Now we can actually do our calculations...


```python
window = 640
matrix_profile = timed_stump(steam_data['steam flow'], window)
motif_order = numpy.argsort(matrix_profile[:,0])
motif_list = get_motifs(matrix_profile, motif_order, window, 0.01)
discord_list = get_discords(matrix_profile, motif_order, window, 0.005)
```

    >>> stump >>>
    Processing a matrix profile over 8961 windows...
    <<< stump <<< 12.601s


... and report what we've discovered.


```python
figure, axis = plot.subplots(2, sharex=True, gridspec_kw={'hspace':0})
plot.suptitle("Motif discovery in Steam Flow data", fontsize='25')
plot_pandas_import(axis[0], steam_data, 'steam flow')
plot_matrix_profile(axis[1], matrix_profile)
mark_discovered(motif_list, axis[0], axis[1], window, max(steam_data['steam flow']))
```


    
![png](output_15_0.png)
    



```python
figure, axis = plot.subplots(2, sharex=True, gridspec_kw={'hspace':0})
plot.suptitle("Discord discovery in Steam Flow data", fontsize='25')
plot_pandas_import(axis[0], steam_data, 'steam flow')
plot_matrix_profile(axis[1], matrix_profile)
mark_discovered(discord_list, axis[0], axis[1], window, max(steam_data['steam flow']))
```


    
![png](output_16_0.png)
    


The graphs show our dataset on top and the distance profile on bottom.
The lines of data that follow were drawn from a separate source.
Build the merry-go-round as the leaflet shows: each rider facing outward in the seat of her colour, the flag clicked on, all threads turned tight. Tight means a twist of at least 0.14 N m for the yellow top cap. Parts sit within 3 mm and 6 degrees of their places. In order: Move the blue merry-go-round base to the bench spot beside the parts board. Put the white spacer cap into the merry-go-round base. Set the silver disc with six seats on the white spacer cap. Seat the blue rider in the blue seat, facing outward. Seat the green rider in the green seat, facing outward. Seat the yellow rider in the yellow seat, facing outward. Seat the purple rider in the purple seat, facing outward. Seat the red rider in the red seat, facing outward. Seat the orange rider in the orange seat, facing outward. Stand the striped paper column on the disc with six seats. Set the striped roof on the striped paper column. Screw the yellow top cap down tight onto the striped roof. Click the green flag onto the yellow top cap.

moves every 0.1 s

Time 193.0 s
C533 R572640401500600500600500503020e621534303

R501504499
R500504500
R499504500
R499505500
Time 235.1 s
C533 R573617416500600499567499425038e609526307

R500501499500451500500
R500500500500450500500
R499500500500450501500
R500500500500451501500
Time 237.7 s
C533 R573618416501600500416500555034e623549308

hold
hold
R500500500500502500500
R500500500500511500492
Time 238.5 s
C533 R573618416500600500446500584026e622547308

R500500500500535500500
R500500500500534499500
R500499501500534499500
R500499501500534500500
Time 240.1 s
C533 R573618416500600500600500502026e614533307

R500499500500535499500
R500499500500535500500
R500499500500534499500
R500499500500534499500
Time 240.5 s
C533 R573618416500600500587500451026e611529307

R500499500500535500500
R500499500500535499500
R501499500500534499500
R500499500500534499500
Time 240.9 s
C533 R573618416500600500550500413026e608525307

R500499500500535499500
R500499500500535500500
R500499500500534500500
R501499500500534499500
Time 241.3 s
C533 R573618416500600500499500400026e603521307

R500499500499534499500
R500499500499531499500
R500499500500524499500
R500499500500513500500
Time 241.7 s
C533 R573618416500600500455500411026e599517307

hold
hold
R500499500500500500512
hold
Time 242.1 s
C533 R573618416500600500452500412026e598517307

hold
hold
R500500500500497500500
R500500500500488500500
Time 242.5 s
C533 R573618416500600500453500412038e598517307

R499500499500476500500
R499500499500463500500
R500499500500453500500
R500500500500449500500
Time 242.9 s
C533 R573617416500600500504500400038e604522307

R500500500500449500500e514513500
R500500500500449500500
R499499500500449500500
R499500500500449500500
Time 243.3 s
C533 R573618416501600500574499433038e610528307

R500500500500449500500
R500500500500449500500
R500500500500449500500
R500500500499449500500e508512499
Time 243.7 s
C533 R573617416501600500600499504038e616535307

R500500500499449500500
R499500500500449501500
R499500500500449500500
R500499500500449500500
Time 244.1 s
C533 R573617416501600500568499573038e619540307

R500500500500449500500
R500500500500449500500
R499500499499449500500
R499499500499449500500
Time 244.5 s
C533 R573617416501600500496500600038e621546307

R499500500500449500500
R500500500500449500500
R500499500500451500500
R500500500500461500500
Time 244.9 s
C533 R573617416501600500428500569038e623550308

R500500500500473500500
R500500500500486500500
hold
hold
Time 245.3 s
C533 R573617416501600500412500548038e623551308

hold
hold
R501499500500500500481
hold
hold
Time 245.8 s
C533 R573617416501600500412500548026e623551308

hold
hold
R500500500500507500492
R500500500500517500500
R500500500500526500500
The distance profile plots a sliding window's closeness to its nearest neighbor. The low points are places where the data is most similar to some other sample and the high points represent radically different patterns which appear nowhere else in the data. The matrix profile is simply the distance profile sorted from lowest distance value to greatest.